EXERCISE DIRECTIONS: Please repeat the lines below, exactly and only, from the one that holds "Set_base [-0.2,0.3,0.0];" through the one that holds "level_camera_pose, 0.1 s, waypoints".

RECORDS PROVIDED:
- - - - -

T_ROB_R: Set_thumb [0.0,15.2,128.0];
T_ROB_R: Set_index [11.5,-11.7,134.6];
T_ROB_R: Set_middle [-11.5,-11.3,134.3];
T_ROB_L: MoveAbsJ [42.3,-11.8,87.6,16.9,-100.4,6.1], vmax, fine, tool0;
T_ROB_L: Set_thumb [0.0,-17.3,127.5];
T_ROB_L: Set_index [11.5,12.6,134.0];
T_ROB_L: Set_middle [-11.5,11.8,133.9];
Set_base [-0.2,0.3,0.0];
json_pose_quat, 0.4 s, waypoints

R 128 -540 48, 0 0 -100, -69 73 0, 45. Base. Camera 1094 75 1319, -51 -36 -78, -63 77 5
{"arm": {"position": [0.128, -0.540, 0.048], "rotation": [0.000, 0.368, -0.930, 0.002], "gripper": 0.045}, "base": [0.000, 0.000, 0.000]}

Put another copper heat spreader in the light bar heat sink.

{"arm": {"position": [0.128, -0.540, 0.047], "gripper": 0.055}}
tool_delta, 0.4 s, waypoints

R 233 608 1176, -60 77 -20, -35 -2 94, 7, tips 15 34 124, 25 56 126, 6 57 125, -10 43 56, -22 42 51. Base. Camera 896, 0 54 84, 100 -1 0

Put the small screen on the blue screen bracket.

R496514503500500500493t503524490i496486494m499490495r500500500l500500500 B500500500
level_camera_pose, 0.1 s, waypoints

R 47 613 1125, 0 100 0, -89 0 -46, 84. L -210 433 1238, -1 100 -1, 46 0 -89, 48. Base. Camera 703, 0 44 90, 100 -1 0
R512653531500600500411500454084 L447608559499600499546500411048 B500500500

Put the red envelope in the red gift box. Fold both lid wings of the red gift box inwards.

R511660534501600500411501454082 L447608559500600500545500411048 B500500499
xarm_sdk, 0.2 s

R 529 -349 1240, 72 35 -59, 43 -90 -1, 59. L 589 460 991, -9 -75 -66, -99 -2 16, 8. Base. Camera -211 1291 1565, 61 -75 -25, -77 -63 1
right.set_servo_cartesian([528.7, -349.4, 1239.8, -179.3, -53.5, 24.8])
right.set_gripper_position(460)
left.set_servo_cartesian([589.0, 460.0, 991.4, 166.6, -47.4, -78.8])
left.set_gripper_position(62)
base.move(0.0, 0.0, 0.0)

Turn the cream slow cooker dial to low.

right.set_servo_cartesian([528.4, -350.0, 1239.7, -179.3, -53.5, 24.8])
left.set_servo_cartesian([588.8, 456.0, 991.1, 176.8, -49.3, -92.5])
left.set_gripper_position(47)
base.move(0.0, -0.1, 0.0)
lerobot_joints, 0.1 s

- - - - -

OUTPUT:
Set_base [-0.2,0.3,0.0];
json_pose_quat, 0.4 s, waypoints

R 128 -540 48, 0 0 -100, -69 73 0, 45. Base. Camera 1094 75 1319, -51 -36 -78, -63 77 5
{"arm": {"position": [0.128, -0.540, 0.048], "rotation": [0.000, 0.368, -0.930, 0.002], "gripper": 0.045}, "base": [0.000, 0.000, 0.000]}

Put another copper heat spreader in the light bar heat sink.

{"arm": {"position": [0.128, -0.540, 0.047], "gripper": 0.055}}
tool_delta, 0.4 s, waypoints

R 233 608 1176, -60 77 -20, -35 -2 94, 7, tips 15 34 124, 25 56 126, 6 57 125, -10 43 56, -22 42 51. Base. Camera 896, 0 54 84, 100 -1 0

Put the small screen on the blue screen bracket.

R496514503500500500493t503524490i496486494m499490495r500500500l500500500 B500500500
level_camera_pose, 0.1 s, waypoints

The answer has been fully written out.